The concerning trend of mutual fund closures in China has persisted into the current year, with 14 more funds already liquidated and an additional 24 on the brink, as per Bloomberg’s analysis of official data. This downturn coincides with a significant drop in new mutual fund subscriptions, reaching a decade-low. The increasing rate of fund liquidations exacerbates the decline of the world’s second-largest stock market, creating a negative feedback loop as retail investors shift their preference from mutual funds to the perceived safety of cash holdings.
The Chinese mutual fund industry is facing unprecedented challenges due to the ongoing stock market crisis. Li Yiming, a senior analyst at Morningstar Inc., highlights that poor performance is a key factor driving the shrinkage and liquidation of mutual funds. The situation is worsened by the fact that China now holds the unenviable title of the world’s worst-performing major market this year. The CSI 300 Index, a critical benchmark, continues its downward trajectory, marked by its ninth decline in ten weeks despite state intervention in the market.
China’s securities regulations play a significant role in the ongoing mutual fund crisis.
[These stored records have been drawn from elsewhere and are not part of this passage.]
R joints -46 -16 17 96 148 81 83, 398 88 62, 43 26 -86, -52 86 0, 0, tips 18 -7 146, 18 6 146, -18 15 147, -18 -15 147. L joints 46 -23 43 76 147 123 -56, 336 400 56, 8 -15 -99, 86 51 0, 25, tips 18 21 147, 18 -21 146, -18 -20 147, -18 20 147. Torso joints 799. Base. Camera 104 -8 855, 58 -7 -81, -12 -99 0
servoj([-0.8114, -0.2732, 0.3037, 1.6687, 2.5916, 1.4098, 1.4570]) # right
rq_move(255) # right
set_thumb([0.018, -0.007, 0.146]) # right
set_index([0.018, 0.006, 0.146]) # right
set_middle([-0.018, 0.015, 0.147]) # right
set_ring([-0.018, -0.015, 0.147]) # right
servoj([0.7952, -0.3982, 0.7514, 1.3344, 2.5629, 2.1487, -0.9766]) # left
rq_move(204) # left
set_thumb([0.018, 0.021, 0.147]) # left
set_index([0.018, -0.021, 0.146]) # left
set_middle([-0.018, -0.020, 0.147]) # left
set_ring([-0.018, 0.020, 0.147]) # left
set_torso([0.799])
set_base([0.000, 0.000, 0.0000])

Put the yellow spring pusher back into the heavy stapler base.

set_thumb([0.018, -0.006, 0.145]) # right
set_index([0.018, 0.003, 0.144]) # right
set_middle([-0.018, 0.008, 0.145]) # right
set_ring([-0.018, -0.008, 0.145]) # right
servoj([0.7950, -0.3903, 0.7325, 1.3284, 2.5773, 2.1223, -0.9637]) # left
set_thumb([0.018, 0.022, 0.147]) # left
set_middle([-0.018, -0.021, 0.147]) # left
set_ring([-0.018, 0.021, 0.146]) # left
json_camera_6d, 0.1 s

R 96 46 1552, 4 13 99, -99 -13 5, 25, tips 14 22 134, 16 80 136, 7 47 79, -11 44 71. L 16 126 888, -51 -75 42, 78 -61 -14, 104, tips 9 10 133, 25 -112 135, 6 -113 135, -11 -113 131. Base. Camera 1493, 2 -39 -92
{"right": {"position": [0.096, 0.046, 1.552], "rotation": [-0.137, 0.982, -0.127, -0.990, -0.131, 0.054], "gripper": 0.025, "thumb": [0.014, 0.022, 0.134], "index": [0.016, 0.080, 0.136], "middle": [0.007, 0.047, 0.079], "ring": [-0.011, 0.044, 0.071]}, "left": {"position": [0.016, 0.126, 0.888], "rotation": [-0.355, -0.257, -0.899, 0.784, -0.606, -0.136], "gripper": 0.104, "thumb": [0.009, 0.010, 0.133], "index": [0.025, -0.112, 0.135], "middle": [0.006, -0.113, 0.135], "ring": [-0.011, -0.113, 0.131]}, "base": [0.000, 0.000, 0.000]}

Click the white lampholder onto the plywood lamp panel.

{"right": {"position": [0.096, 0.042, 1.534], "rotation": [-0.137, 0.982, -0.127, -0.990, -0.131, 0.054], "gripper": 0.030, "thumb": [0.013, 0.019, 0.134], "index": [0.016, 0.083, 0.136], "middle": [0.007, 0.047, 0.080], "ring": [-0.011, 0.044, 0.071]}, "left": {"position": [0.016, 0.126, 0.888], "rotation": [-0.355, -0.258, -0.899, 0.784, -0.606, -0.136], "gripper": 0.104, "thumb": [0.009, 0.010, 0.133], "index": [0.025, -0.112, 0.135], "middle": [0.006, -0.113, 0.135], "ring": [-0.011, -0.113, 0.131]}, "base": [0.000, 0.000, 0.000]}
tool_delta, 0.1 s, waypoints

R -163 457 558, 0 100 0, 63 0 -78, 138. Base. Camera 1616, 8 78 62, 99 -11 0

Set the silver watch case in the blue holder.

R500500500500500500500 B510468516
Funds must meet specific investor and capital requirements to launch, and a sustained drop in asset value triggers mandatory regulatory notification and potential liquidation. Many funds opt for liquidation over other complex options like merging, resulting in forced portfolio sell-offs and losses for investors, particularly those who invested in the long-term. The CCB Principal Quantitative Event-driven Equity Fund serves as a stark example, having lost over 90% of its value since its 2017 inception.
The appeal of actively managed mutual funds in China is rapidly diminishing. A China Securities Index Co. measure indicates a 7.7% decline in stock-focused mutual funds this year. Investors are also losing interest in exchange-traded funds (ETFs), which are now facing an oversupply issue. The ICBC Credit Suisse CSI Consumer Top ETF exemplifies the struggle, nearing the threshold for termination due to persistently low net asset values. Nicholas Yeo of abrdn underscores the prevailing market sentiment, noting significant redemptions and investor reluctance to engage in the market due to short-term selling pressures.